- Developer: Zynga
- Platform: Internet
- Release: August 2012
- Genre: Social simulation game
- Mode: Single-player with multiplayer interaction

= ChefVille =

2012 video game

ChefVille is a defunct multiplayer restaurant simulation social network game created by Zynga. The game was announced at Zynga's June 2012 Unleashed event, debuted August 2012 on Facebook, and was released October 3, 2012 on Zynga.com. Within the first month of its release, ChefVille had become the No. 1 Facebook game. As of early October 2012, ChefVille had more than 4.8 million daily active users (DAU) and more than 45 million monthly active users (MAU).

On March 31, 2015, Zynga announced ChefVille would be one of 11 games to be closed.

==History==
ChefVille is Zynga's second game in the restaurant genre following Café World, a Facebook game with 456,000 DAU and 2.4 million MAU as of early October 2012. The main differences are that ChefVille players interact with the environment outside their virtual restaurant and earn real recipes as they progress in the game. ChefVille is available for free in 17 languages on Facebook.

==Gameplay==
ChefVille players act as chef, restaurant owner, designer and manager with the goal of creating a ‘dream restaurant.’ Players customize restaurants to specific themes, such as a 1950s diner or an Italian restaurant, and they mix and match food types while cooking and serving. Players also choose the restaurant décor, from sushi stations and cold stations to woks and grills, and cook menu items that correlate with their cooking equipment.

Similar to other Zynga ‘ville’ games, players are given tools needed to build their restaurants. Players cook dishes using various appliances, such as a brick oven for cooking pizza. As the game progresses, players help friends by sharing needed recipe ingredients, by dining in their friends’ restaurants, and by helping friends build their restaurants. Players can also purchase food and ingredients with actual currency.

With ChefVille’s ‘Game to Table’ feature, players who master a dish can receive a recipe for that dish by email. At the time of launch, the game included more than 200 in-game recipes, 50 of which players could earn. Game recipes include Confit de Canard with Potatoes au Gratin, Miso Soup, Bruschetta and Roasted Asparagus with Hollandaise.

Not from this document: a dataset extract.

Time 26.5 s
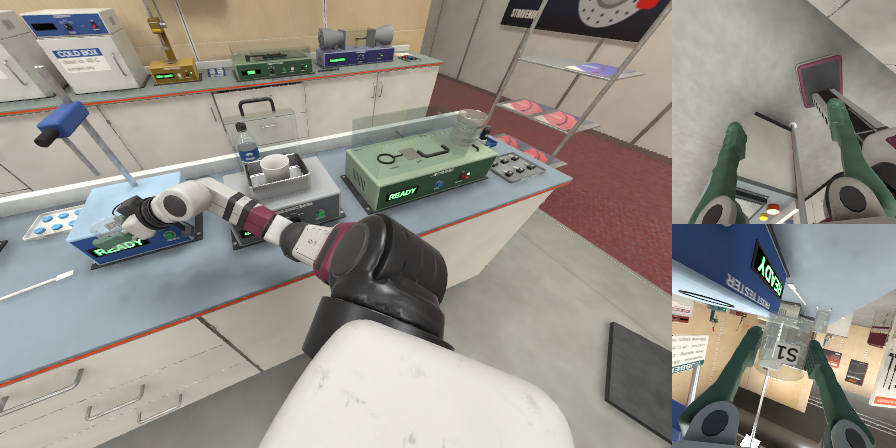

ChefVille recipes are created by Zynga Executive Chef Matthew Du Trumble and his team of 15 company chefs. Zynga CEO Mark Pincus and his wife contributed a Spaghetti Bolognese recipe to the game. Players also have the ability to show off their own recipes in the game.

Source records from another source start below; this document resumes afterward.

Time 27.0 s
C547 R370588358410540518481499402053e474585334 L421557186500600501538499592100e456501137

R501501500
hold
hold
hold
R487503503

ChefVille takes place on a map segmented into a grid, with new areas unlocked as players meet milestones or spend actual currency. Recipe ingredients are obtained from raw materials acquired from visiting spots on the map, such as a butcher for fresh beef, a milk truck for fresh milk, and a breadbox for bread.

==Currency==
ChefVille players earn rewards and receive help from friends for free. They can also use actual currency to buy recipe ingredients or borrow food from friends by dining in their restaurants.

==Partnerships==
On September 19, 2012, Zynga and Food Network announced a promotion in which celebrity chef Robert Irvine appeared as a virtual avatar within the game. For two weeks, virtual Robert Irvine guided ChefVille players through a series of quests and helped players enhance their in-game restaurants.